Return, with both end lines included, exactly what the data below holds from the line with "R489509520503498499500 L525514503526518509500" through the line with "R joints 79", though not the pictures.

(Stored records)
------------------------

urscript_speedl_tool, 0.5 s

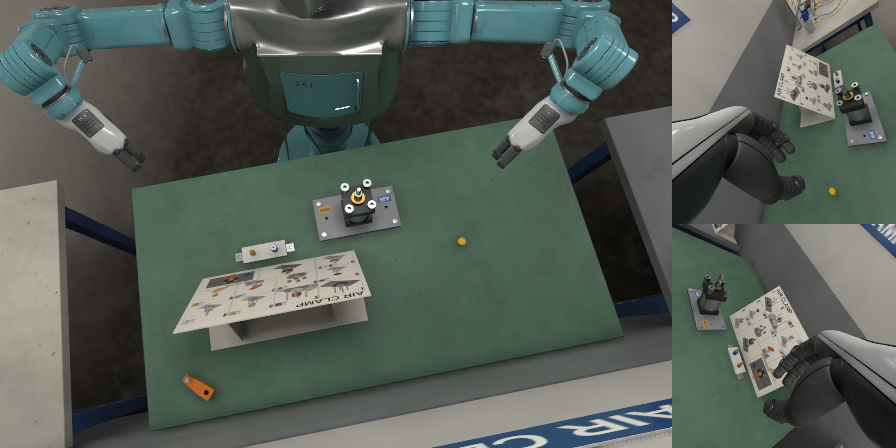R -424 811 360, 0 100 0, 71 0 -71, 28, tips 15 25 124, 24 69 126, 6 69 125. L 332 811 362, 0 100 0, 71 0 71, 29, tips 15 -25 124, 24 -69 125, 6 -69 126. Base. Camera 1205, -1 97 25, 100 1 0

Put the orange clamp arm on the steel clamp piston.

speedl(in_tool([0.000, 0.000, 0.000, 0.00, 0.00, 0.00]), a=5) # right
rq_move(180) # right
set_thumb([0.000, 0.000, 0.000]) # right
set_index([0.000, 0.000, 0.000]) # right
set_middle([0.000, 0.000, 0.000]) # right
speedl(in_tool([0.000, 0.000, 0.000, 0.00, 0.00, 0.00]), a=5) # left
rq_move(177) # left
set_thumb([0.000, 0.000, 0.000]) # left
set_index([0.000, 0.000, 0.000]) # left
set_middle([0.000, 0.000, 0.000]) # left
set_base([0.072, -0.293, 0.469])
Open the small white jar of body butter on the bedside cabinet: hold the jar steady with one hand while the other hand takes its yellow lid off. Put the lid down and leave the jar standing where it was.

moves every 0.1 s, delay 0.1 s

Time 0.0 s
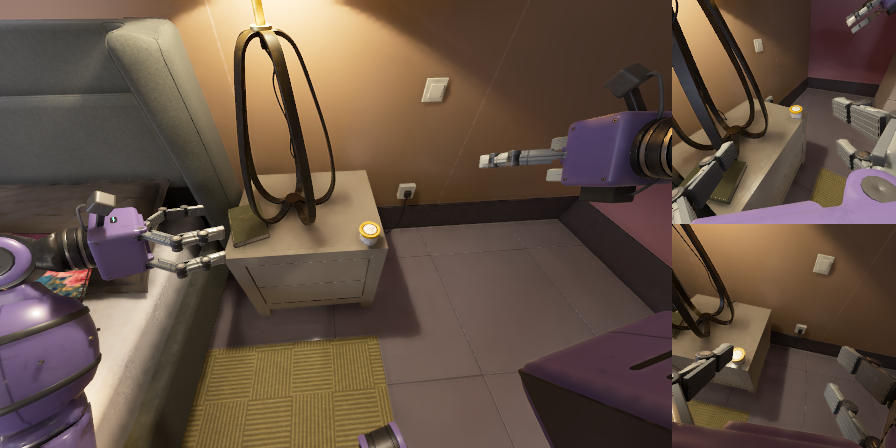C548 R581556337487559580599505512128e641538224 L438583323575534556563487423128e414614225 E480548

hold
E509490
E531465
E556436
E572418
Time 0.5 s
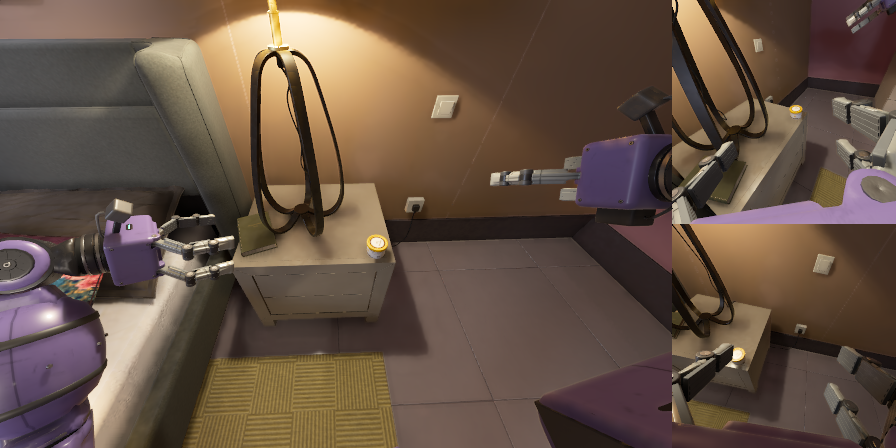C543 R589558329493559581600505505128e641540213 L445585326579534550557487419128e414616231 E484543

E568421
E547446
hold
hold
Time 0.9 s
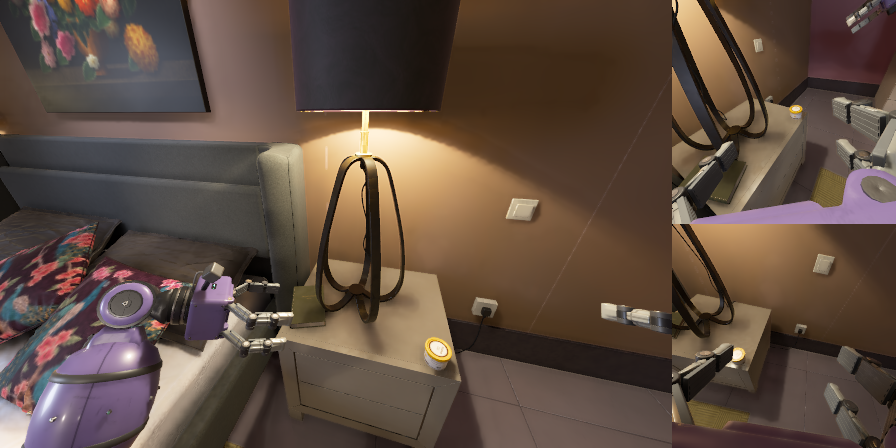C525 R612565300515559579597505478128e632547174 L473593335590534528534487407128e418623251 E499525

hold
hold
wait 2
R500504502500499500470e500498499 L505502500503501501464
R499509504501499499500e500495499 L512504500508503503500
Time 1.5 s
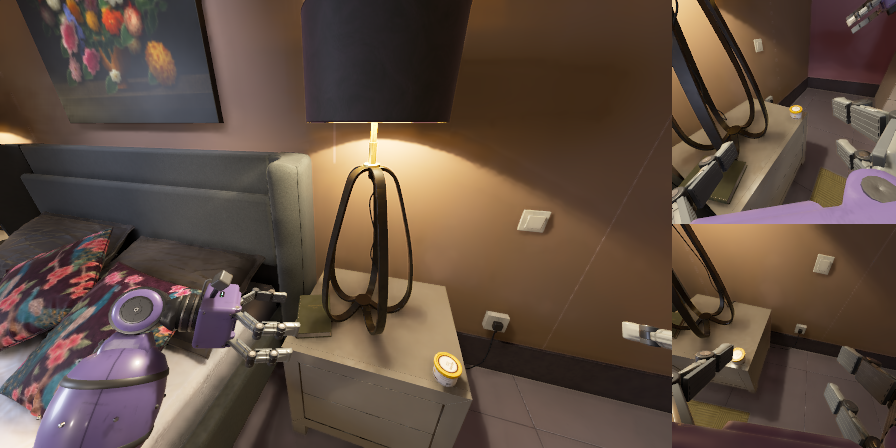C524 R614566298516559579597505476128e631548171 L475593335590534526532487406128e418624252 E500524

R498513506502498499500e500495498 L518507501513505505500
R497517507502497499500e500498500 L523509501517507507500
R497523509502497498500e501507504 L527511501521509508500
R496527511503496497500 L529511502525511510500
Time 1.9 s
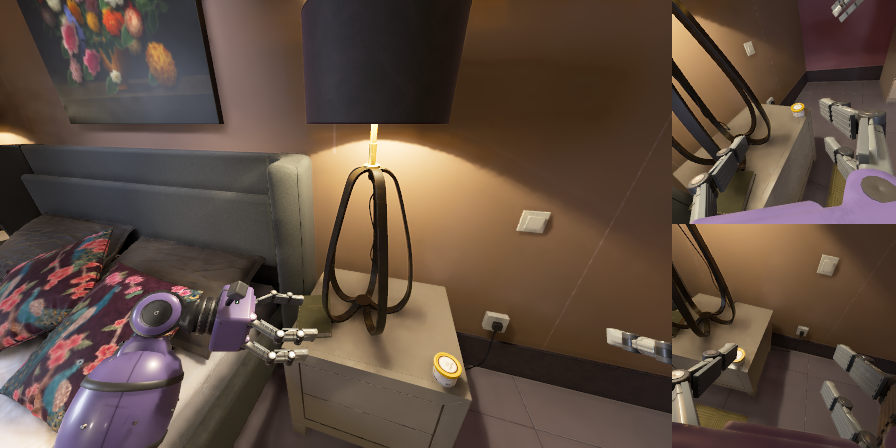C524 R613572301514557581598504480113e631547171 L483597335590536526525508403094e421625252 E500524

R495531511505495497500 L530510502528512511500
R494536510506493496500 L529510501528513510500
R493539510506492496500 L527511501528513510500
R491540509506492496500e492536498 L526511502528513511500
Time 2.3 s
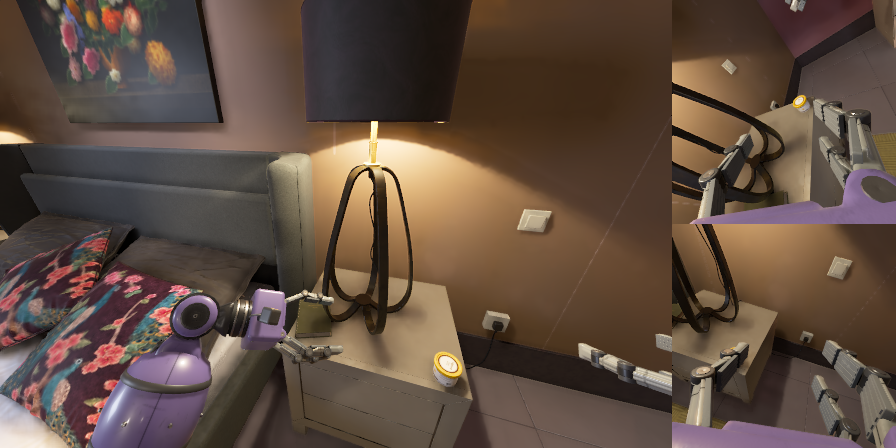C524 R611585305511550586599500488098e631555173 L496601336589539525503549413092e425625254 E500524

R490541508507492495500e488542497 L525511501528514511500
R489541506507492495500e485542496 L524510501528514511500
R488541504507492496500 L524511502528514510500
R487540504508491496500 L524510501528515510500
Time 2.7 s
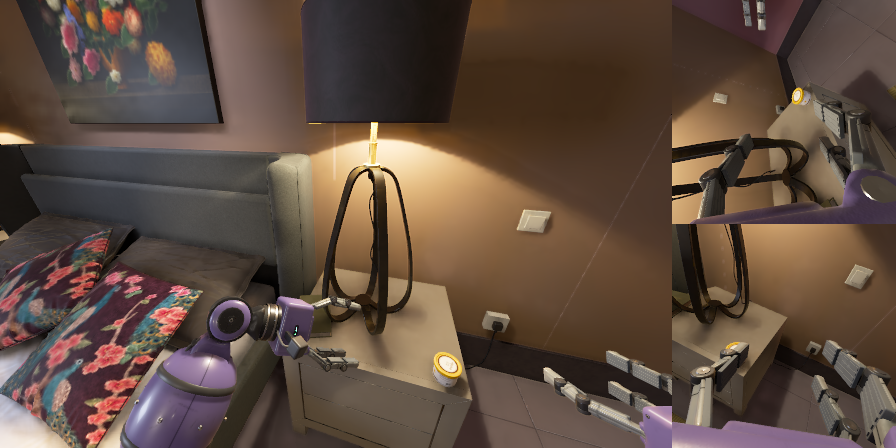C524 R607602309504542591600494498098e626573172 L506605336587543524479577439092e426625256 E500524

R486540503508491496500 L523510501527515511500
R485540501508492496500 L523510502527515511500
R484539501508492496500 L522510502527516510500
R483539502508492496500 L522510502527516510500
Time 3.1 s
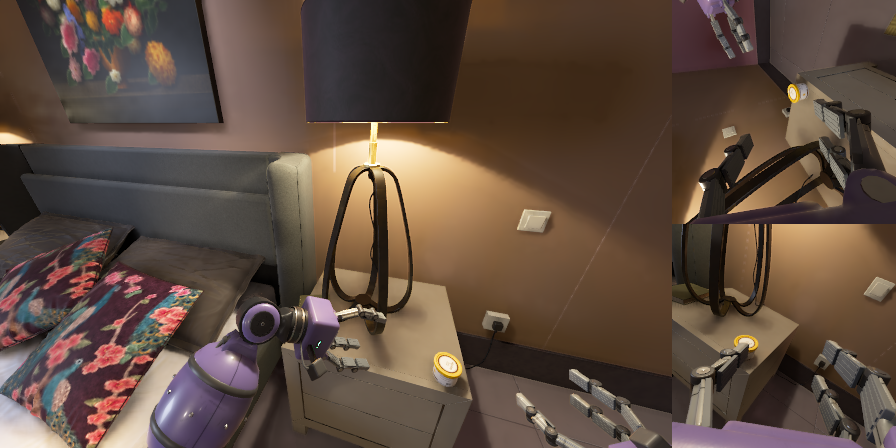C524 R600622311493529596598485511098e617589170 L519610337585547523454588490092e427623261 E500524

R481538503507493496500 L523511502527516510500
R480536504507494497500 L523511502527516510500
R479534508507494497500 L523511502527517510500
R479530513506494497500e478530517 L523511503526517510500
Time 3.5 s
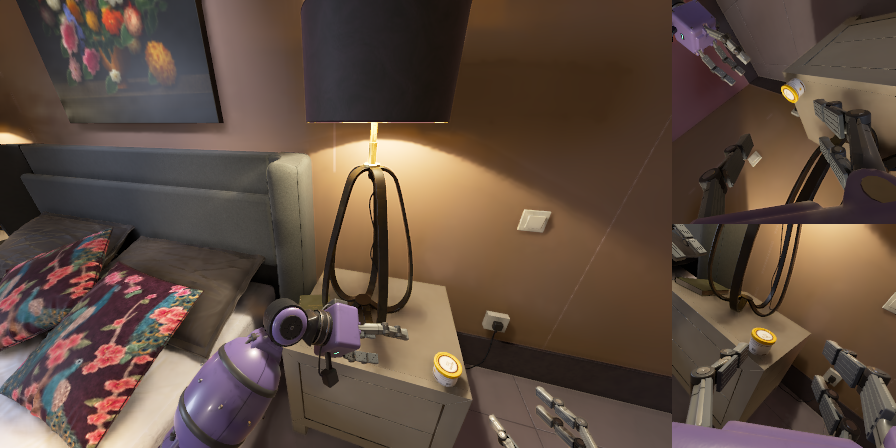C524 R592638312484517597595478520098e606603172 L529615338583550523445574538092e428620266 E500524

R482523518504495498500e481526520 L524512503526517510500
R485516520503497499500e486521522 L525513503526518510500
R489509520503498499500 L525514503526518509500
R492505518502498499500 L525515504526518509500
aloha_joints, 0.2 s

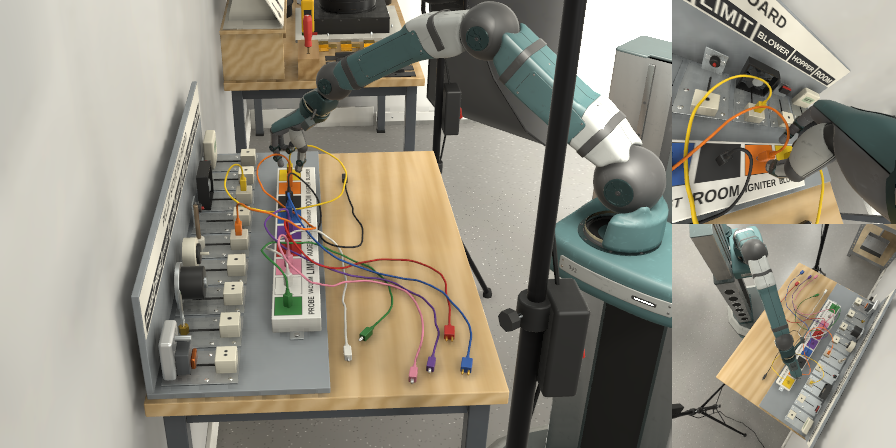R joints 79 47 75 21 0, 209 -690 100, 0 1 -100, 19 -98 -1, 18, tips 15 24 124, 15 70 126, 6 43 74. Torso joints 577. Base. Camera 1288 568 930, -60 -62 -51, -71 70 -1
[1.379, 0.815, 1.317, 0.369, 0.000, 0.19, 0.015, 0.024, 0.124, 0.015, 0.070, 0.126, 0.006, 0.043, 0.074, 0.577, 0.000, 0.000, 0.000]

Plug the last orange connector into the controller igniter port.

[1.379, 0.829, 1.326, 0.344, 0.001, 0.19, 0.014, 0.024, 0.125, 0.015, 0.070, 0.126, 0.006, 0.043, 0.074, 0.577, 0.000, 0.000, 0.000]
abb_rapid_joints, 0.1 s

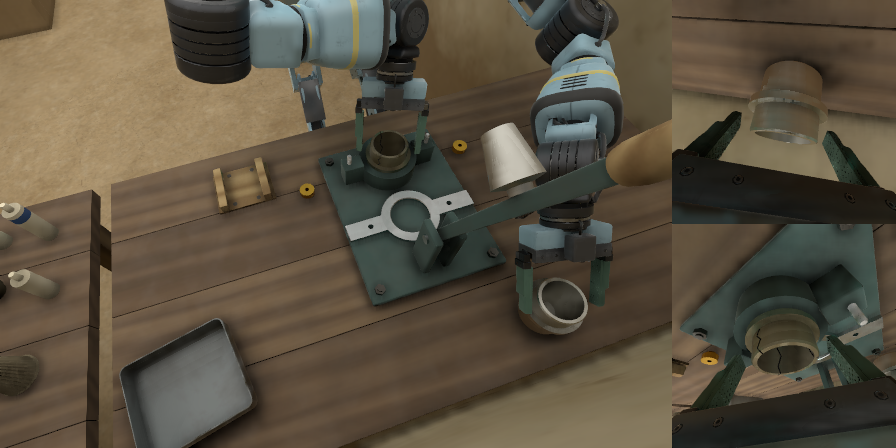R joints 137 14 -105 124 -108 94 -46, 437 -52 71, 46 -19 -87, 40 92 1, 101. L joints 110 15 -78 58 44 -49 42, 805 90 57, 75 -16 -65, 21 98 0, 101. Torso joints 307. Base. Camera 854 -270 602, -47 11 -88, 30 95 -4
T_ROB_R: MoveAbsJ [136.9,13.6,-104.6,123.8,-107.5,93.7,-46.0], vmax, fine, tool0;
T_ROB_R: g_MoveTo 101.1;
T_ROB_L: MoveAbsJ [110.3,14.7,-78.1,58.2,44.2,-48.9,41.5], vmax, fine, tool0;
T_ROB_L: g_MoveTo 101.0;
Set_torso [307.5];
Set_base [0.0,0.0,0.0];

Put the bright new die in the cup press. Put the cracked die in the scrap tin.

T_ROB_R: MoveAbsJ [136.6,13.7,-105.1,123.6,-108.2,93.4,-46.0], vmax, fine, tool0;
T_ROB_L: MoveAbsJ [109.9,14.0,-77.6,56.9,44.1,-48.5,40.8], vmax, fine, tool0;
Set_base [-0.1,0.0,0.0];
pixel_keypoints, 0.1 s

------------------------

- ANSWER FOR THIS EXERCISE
R489509520503498499500 L525514503526518509500
R492505518502498499500 L525515504526518509500
aloha_joints, 0.2 s

R joints 79 47 75 21 0, 209 -690 100, 0 1 -100, 19 -98 -1, 18, tips 15 24 124, 15 70 126, 6 43 74. Torso joints 577. Base. Camera 1288 568 930, -60 -62 -51, -71 70 -1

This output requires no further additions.